Date: Fri, 29 Sep 2017 12:31:31 +0200
From: Peter Zijlstra <peterz@infradead.org>
To: Nicholas Piggin <npiggin@gmail.com>
Cc: Mathieu Desnoyers <mathieu.desnoyers@efficios.com>,
        "Paul E. McKenney" <paulmck@linux.vnet.ibm.com>,
        Ingo Molnar <mingo@redhat.com>,
        Alexander Viro <viro@zeniv.linux.org.uk>,
        linux-arch <linux-arch@vger.kernel.org>, Avi Kivity <avi@scylladb.com>,
        maged michael <maged.michael@gmail.com>,
        Boqun Feng <boqun.feng@gmail.com>, Dave Watson <davejwatson@fb.com>,
        Will Deacon <will.deacon@arm.com>,
        linux-kernel <linux-kernel@vger.kernel.org>,
        Andrew Hunter <ahh@google.com>, Paul Mackerras <paulus@samba.org>,
        Andy Lutomirski <luto@kernel.org>,
        Alan Stern <stern@rowland.harvard.edu>,
        linuxppc-dev <linuxppc-dev@lists.ozlabs.org>,
        gromer <gromer@google.com>
Subject: Re: [PATCH v4 for 4.14 1/3] membarrier: Provide register expedited
 private command
Message-ID: <20170929103131.un7tzxsixjoretal@hirez.programming.kicks-ass.net>
References: <20170926175151.14264-1-mathieu.desnoyers@efficios.com>
 <33948425.19289.1506458608221.JavaMail.zimbra@efficios.com>
 <20170927230436.4af88a62@roar.ozlabs.ibm.com>
 <911707916.20840.1506605496314.JavaMail.zimbra@efficios.com>
 <20170929010112.3a54be0d@roar.ozlabs.ibm.com>
 <20170928155115.fou577qzxepnnxqc@hirez.programming.kicks-ass.net>
 <20170929022757.62d43dfc@roar.ozlabs.ibm.com>
MIME-Version: 1.0
Content-Type: text/plain; charset=us-ascii
Content-Disposition: inline
In-Reply-To: <20170929022757.62d43dfc@roar.ozlabs.ibm.com>
User-Agent: NeoMutt/20170609 (1.8.3)
Sender: linux-kernel-owner@vger.kernel.org
Content-Length: 1519
Lines: 36

On Fri, Sep 29, 2017 at 02:27:57AM +1000, Nicholas Piggin wrote:

> The biggest power boxes are more tightly coupled than those big
> SGI systems, but even so just plodding along taking and releasing
> locks in turn would be fine on those SGI ones as well really.
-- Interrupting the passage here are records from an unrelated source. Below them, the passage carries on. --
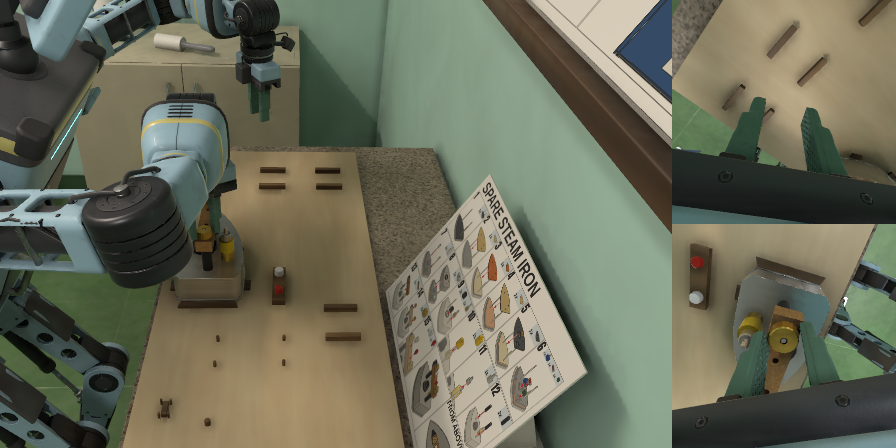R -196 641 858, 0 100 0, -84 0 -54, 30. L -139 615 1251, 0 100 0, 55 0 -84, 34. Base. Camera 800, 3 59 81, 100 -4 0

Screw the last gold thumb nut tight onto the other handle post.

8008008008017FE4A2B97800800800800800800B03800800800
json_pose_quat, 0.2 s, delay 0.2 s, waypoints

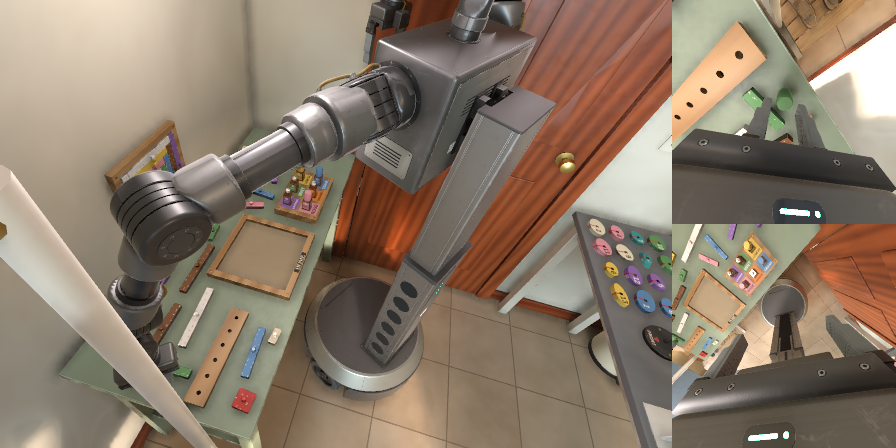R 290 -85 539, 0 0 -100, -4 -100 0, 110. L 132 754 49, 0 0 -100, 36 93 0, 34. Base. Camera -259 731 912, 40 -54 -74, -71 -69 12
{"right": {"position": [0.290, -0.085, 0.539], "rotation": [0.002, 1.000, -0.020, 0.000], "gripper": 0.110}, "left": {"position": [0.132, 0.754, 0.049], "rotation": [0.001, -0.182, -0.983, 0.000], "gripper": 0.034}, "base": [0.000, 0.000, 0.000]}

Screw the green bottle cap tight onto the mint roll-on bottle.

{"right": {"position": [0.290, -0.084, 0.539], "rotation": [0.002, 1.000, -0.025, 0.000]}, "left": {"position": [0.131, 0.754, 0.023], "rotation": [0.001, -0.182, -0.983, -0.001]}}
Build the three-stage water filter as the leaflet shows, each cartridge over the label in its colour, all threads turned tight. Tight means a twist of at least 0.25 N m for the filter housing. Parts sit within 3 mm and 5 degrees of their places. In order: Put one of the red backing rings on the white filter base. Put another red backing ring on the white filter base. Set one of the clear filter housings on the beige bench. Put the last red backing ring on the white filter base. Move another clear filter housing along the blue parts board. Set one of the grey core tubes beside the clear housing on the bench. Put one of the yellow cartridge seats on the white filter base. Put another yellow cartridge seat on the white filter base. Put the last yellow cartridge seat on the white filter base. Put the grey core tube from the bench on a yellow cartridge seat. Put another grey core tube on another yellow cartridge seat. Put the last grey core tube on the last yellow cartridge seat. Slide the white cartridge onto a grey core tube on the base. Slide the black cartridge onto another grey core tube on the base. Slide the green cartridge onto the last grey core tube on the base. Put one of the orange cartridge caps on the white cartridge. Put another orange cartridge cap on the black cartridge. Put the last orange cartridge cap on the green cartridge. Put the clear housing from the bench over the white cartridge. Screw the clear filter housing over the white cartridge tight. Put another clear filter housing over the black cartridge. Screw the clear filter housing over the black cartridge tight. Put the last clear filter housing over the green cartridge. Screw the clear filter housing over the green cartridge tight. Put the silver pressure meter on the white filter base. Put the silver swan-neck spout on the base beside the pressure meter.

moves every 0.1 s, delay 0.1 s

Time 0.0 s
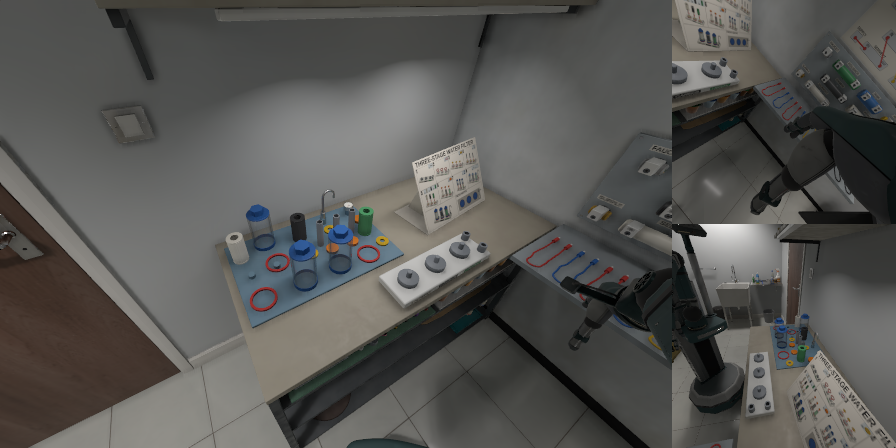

Not DoS
> level. This is not a single mega hot cache line or lock that is
> bouncing over the entire machine, but one process grabbing a line and
> lock from each of 1000 CPUs.
> 
> Slight disturbance sure, but each individual CPU will see it as 1/1000th
> of a disturbance, most of the cost will be concentrated in the syscall
> caller.

But once the:

	while (1)
		sys_membarrier()

thread has all those (lock) lines in M state locally, it will become
very hard for the remote CPUs to claim them back, because its constantly
touching them. Sure it will touch a 1000 other lines before its back to
this one, but if they're all local that's fairly quick.

But you're right, your big machines have far smaller NUMA factors.

> > Bouncing that lock across the machine is *painful*, I have vague
> > memories of cases where the lock ping-pong was most the time spend.
> > 
> > But only Power needs this, all the other architectures are fine with the
> > lockless approach for MEMBAR_EXPEDITED_PRIVATE.
> 
> Yes, we can add an iterator function that power can override in a few
> lines. Less arch specific code than this proposal.

A semi related issue; I suppose we can do a arch upcall to flush_tlb_mm
and reset the mm_cpumask when we change cpuset groups.